We performed a manipulation check by asking 20 independent judges (all women aged 18–24 years) to assess each sentence using a 9-point scale in terms of valence (1 = negative, 9 = positive) and arousal (1 = calming, 9 = arousing; Table 1). Two independent repeated-measures ANOVAs with contextual valence (neutral, negative) and sociality (social, non-social) as within-subjects factors were performed to separately assess valence and arousal ratings. For valence ratings, the ANOVA results revealed a significant main effect of contextual valence, F(1,19) = 475.80, p < 0.01, ${\mathrm{\eta }}_{\mathrm{p}}^{\mathrm{2}}$ = 0.96, with more negative ratings assigned to negative sentences (M = 1.50, SD = 0.11) relative to neutral sentences (M = 6.21, SD = 0.19). Regarding the arousal ratings, the results showed a significant main effect of contextual valence, F(1,19) = 79.49, p < 0.01, ${\mathrm{\eta }}_{\mathrm{p}}^{\mathrm{2}}$ = 0.81, with higher ratings recorded for negative sentences (M = 7.98, SD = 0.23) relative to those of neutral sentences (M = 5.08, SD = 0.24). No other significant differences were observed. Taken together, the results confirmed that these sentences were suitable for use as contextual information in the experiment.

TABLE 1

TABLE 1. Mean affective ratings of valence and arousal (±SD) for neutral and negative sentences with social vs. non-social contexts.

All stimuli were displayed on a Dell computer with a 20-inch monitor. E-prime software (Psychology Software Tools, Inc., Sharpsburg, PA, USA) was used to present the stimuli and collect data.

Design and Procedure

Participants were placed in an electrically shielded, soundproofed room. The experiment comprised four consecutive tasks: (a) learning task, (b) learning test, (c) face perception task; and (d) dot probe task (Figure 1).
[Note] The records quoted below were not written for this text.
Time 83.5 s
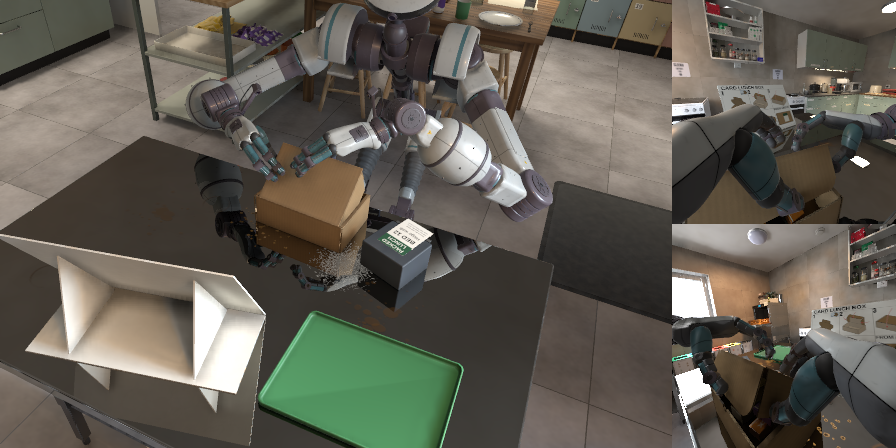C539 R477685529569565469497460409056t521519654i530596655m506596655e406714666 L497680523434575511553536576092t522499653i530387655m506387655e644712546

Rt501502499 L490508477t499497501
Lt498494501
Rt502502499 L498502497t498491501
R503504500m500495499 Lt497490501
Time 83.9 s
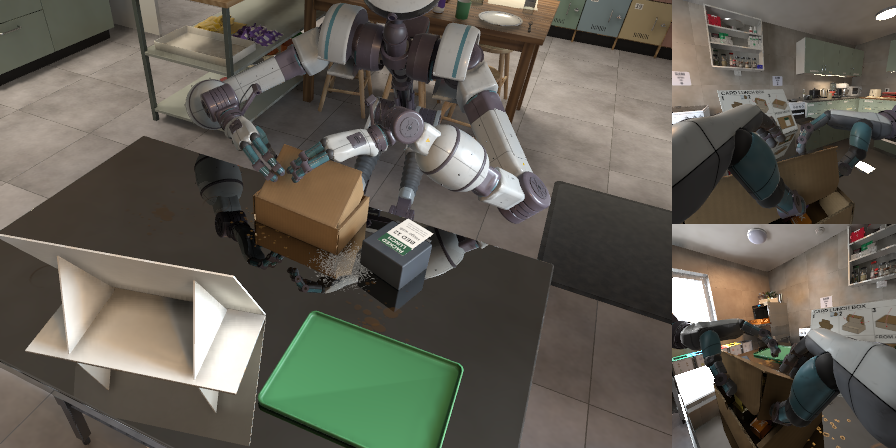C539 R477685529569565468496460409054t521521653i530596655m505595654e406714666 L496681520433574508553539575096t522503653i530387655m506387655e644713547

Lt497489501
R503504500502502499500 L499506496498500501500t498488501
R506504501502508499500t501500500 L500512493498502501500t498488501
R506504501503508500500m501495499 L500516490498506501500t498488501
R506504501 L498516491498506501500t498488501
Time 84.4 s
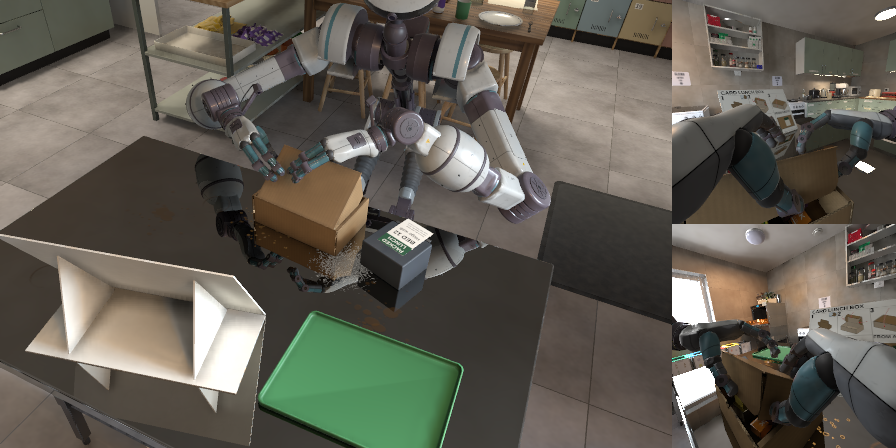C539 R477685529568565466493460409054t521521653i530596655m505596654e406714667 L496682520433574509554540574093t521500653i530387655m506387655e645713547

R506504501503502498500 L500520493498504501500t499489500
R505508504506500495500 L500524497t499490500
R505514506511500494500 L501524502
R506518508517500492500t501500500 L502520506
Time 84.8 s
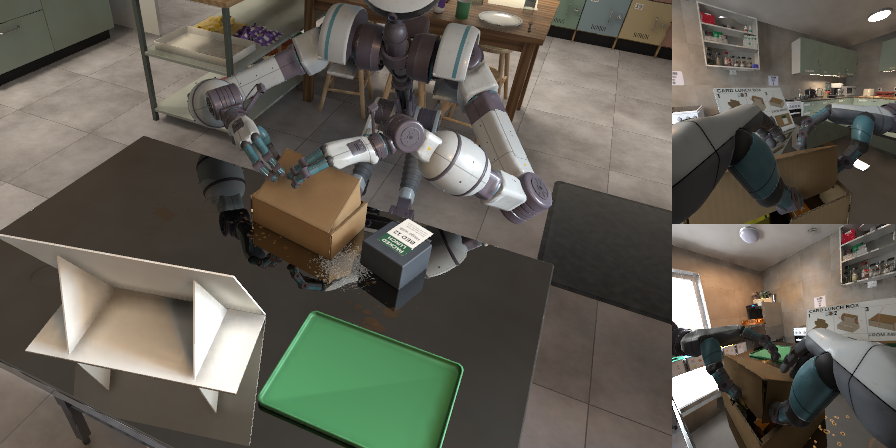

The first two tasks were used to manipulate contextual information and ensure the effectiveness of the manipulation, respectively. The third task was used to investigate the time course of the effect of contextual information on face perception, while the fourth task was used to explore possible attentional bias resulting from contextual information.

FIGURE 1

FIGURE 1. The procedure and design used in the various tasks and phases.

Learning Task

Participants viewed the same 16 structurally neutral faces during the learning phase. Each face was paired with a sentence describing negative social (e.g., ‘hit a pregnant woman’), neutral social (e.g., ‘sent messages to a friend’), negative non-social (e.g., ‘hit finger with a hammer’), or neutral non-social (e.g., ‘drink a glass of water’) behavior, thus providing 16 different face-sentence pairs for each participant. Participants were told to imagine each target performing the behavior described in the corresponding sentence. The face–sentence pairings were counterbalanced across participants. Each face–sentence pair was displayed on the computer screen for 5 s, with a 500 ms inter-trial interval, four times in a random order.

Learning Test

To control for potential individual differences and negative bias (i.e., negative information is learned more easily and rapidly relative to other types of information) in affective learning (Dunbar, 2004), participants completed a learning test task. This required participants to categorize the faces as neutral or negative based on the sentences that they had previously been paired with (Bliss-Moreau et al., 2008; Anderson et al., 2011). Participants were required to complete this task with a minimum of 80% accuracy before they could proceed to the face perception task. If they failed to reach the 80% threshold, they repeated the entire learning task and underwent retesting. Participants were allowed to repeat the learning task up to a maximum of five times; if they failed to reach the 80% threshold after the fifth try, they were excluded from the remainder of the experiment. In the current study, all participants exceeded the 80% threshold after completing the learning task between one and four times. On average, participants completed the learning task after 2.32 repetitions (SD = 0.76), with a mean accuracy of 88.89% (SD = 0.07). The accuracy did not differ significantly between negative (M = 0.89, SD = 0.90) and neutral sentences (M = 0.89, SD = 0.88), t(18) = –0.21, p = 0.82. In this way, we ensured that all participants had equally learned the different types of valence information before initiation of the subsequent task.

Face Perception Task

This task began with the presentation of centrally positioned crosshairs for 500–1,500 ms, which was then followed by a neutral face or centrally positioned red dot for 500 ms. The faces in this task were grouped into four categories based on the contextual information they were paired with in the learning task: social negative face (SocNeg, for short), social neutral face (SocNeu), non-social negative face (Non-Neg), and non-social neutral face (Non-Neu). Participants viewed the face passively. To ensure that participants focused their attention on screen they were instructed to press the ‘M’ key on a keyboard as rapidly as possible after the presentation of a red dot. The task contained 200 trials (176 face and 24 red dot trials) and lasted for approximately 5 min. Each face category contained 44 trials, and each face was seen 11 times.

Dot Probe Task

The dot probe task involved having participants determine the orientation of two small dots following the presentation of a face pair. Each trial began with the presentation of centrally positioned crosshairs for 500–1,500 ms, followed by a face pair (two different neutral faces) for 500 ms. The face pairs were classified into four categories: social negative face–social neutral face (SocNeg–SocNeu, for short), non-social negative face–non-social neutral face (Non-Neg–Non-Neu), social negative face–non-social negative face (SocNeg–Non-Neg), and social neutral face-non-social neutral face (SocNeu–Non-Neu). This manipulation allowed us to directly assess whether contextual information elicited attentional bias and whether this effect of contextual information was modulated by valence and sociality.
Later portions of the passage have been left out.